I suppose that this column should be about whether or not Boris Johnson will be good for Jews, but honestly I’m Johnsoned out. Let’s just say that this is the first time in what is beginning to turn into a longish life that I’ve honestly thought that I might make a better prime minister than the actual prime minister. And forgive me too if I refuse to endorse the idea that if I don’t want Jeremy Corbyn and his dubious chums then I have to put up with whatever the Tory party has dished up for me.
Even so I was thinking about the circumstances under which Jews — both as Jews and as ordinary people — do best and do worst. And it seems to me that they tend to thrive when life is unexciting. When great institutions are not crashing to the ground and civic life is a little dull. When change is incremental and the great arguments are about whether taxes are too high or too low.
I may have said before that one of my favourite stand-up comedy sequences — right up there with Richard Prior’s monkey (YouTube it) — is Jackie Mason’s “Why Don’t Jews Do Rodeo?” In it Mason notes all the daft Darwin Award-winning antics that gentiles indulge in and concludes that by contrast if a Jew wants to sit on something dangerous he chooses a rocking chair. Because, he says, ordinary life can be dangerous enough for Jews, so who needs to add to the risk?
This month, and again in September, there is a series of musical events in London commemorating the art and culture of the Weimar Republic, founded 100 years ago. The organisers argue that this is timely because some of the same uncertainties and loss of confidence that eventually brought about the Republic’s downfall are evident again today. Paradoxically (or not) a golden period for artistic expression in music, theatre, cinema, literature and pictorial art, was followed by a time of relentless philistinism and artistic suppression. Jews contributed hugely to the former and were then exterminated in the latter.

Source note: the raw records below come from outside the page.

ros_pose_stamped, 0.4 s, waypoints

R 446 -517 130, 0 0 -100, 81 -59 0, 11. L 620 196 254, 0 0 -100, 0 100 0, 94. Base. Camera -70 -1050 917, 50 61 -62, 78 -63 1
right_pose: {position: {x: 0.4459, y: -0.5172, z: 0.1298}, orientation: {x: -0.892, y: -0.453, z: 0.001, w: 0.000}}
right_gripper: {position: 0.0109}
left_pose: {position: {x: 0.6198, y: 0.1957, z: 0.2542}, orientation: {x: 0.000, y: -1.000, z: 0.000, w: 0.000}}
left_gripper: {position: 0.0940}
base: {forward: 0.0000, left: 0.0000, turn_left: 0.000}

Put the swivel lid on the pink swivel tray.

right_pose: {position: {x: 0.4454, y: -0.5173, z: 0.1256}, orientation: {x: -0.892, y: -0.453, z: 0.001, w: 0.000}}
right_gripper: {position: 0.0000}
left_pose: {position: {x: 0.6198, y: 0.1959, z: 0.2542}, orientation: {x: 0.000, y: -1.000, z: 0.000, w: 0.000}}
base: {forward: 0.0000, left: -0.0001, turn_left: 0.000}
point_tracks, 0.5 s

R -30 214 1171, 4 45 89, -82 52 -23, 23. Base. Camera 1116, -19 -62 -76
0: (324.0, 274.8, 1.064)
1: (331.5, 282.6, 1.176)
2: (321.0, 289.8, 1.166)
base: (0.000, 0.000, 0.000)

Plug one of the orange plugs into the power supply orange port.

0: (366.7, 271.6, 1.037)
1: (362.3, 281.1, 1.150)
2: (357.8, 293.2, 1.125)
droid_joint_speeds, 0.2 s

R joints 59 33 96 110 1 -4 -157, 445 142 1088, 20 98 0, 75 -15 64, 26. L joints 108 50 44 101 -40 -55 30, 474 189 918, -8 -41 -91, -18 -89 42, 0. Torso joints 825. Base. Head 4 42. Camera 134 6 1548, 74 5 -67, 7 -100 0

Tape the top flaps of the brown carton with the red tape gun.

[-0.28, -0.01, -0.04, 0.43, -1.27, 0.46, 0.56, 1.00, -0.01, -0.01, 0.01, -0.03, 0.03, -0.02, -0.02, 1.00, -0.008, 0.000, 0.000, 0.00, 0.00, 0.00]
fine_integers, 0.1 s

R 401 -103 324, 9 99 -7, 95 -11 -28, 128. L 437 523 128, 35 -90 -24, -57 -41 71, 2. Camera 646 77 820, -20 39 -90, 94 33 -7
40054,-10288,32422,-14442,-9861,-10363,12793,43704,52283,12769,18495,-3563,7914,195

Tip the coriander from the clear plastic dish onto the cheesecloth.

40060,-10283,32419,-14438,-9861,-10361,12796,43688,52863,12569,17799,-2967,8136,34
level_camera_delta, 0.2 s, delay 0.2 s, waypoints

The parallels that the organisers had in mind were between the way in which Weimar era Germans lost trust in each other and the institutions that mediated between them. Lost trust and then watched as those institutions were destroyed. What then ran rife was violence, incivility, demagoguery and racism.
When I was younger and more revolutionary than I am now, I had little regard for institutions as such. In fact I had a sort of contempt for them. I never really thought much about long they’d taken in evolving and was impatient at the idea that the best way of changing them was by reform. Then, in my 20s, I helped run one — the National Union of Students — one of the very few youth organisations in the world actually run by youth. And all of a sudden I was a reformist — someone who wanted this flawed but intensely valuable association preserved. I got an idea of how hard it is to build and maintain things and how easy it can be to destroy them.

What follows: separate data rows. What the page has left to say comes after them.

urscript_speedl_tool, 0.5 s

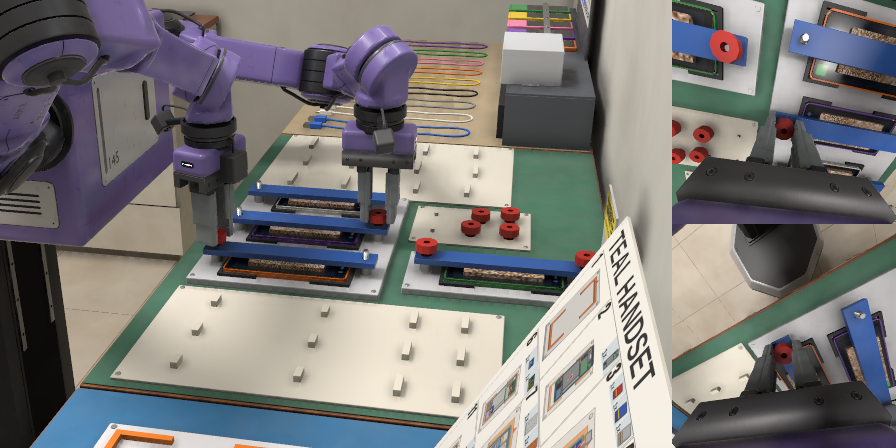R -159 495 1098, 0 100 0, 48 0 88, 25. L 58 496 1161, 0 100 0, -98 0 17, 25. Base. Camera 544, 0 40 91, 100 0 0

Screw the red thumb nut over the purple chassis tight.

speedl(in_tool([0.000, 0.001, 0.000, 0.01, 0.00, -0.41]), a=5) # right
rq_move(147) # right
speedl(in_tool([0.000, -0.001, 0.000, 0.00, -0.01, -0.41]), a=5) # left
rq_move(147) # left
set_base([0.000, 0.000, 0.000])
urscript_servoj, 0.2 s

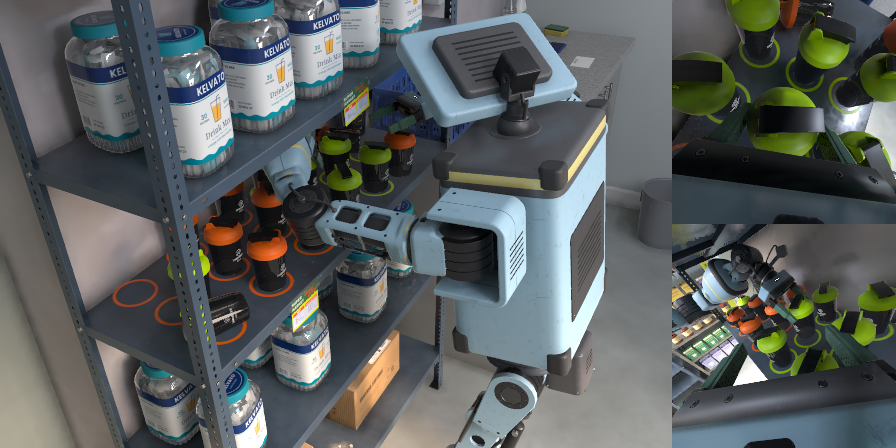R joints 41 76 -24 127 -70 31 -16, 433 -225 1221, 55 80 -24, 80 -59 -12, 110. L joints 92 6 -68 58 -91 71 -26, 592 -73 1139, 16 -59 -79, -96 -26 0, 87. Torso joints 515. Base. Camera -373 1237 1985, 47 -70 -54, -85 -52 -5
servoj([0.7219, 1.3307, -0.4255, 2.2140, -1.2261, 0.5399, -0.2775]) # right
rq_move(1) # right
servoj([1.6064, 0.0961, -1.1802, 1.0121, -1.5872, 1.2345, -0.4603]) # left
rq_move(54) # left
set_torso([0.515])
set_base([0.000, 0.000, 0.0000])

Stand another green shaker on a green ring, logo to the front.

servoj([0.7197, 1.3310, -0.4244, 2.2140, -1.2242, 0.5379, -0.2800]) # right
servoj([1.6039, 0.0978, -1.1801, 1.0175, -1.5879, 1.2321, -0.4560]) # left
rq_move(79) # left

Gradually I’ve seen that this applies to many if not most of the institutions around us: marriage, the independent judiciary, the BBC, the largely unarmed police force. The European Union. Sorry, but that too. Hard to create, difficult to maintain, slow to reform, but worthy of support.

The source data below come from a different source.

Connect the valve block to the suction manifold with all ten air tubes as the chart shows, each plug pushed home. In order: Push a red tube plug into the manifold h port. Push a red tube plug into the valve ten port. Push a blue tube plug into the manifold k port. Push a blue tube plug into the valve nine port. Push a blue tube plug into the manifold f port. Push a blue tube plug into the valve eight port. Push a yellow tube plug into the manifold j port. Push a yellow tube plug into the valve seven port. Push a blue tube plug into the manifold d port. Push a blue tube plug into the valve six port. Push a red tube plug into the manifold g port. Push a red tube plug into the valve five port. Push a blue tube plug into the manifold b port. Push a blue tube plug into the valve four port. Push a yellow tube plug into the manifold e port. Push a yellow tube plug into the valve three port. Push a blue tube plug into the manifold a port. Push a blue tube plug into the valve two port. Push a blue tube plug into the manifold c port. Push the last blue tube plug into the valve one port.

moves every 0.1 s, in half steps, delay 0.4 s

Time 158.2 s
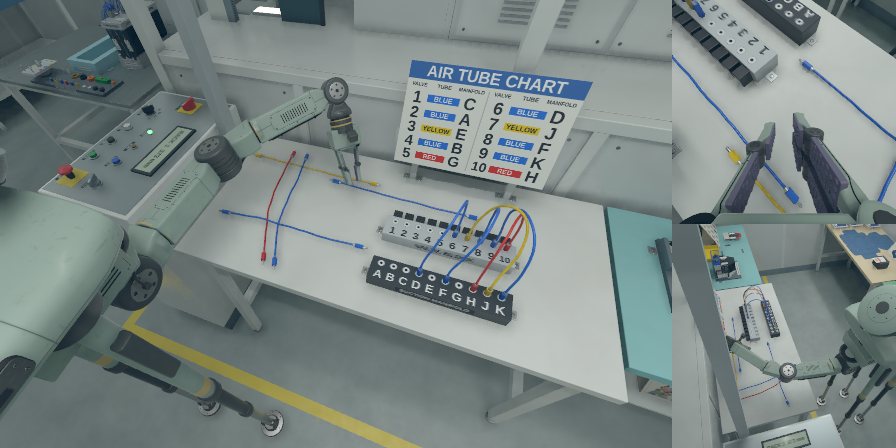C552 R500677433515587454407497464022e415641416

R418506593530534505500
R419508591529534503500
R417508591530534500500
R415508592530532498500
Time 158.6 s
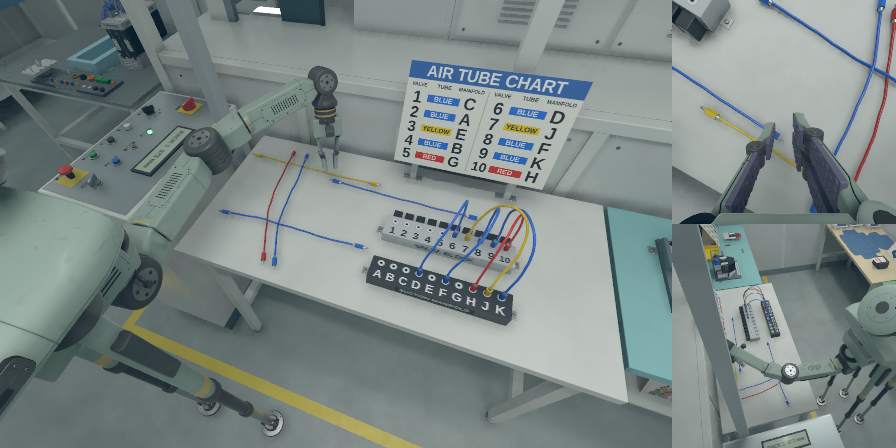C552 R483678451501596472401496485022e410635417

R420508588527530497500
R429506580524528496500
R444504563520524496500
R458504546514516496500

Now we seem consumed by impatience and incivility. Our political parties have been hijacked by extremists, people who were previously sensible have become self-radicalised, everybody has a grievance against somebody and that grievance brooks no contradiction.
Jews tend not to do well under such circumstances. In the minds of the temporarily unbalanced Jews uniquely become both the self-serving pillars of the corrupt establishment and the underminers of the natural order. The Jews are simultaneously the Rothschilds and the Jews are George Soros.
Incidentally, when the forces of disruption are at work, don’t be seduced by some of their leading voices being friendly to Israel. Friendly to Israel does not always end up as friendly to Jews. Ask Poles.
Finally Jews should be suspicious of charisma. Charisma is about not thinking, not arguing and Jews do better when thought and argument are regarded as valuable. I think this is one reason why we should give thanks for our many boring rabbis. As Jackie Mason says, if a Jew wants dangerous he can sit on a rocking chair. This week let us wish for less interesting times.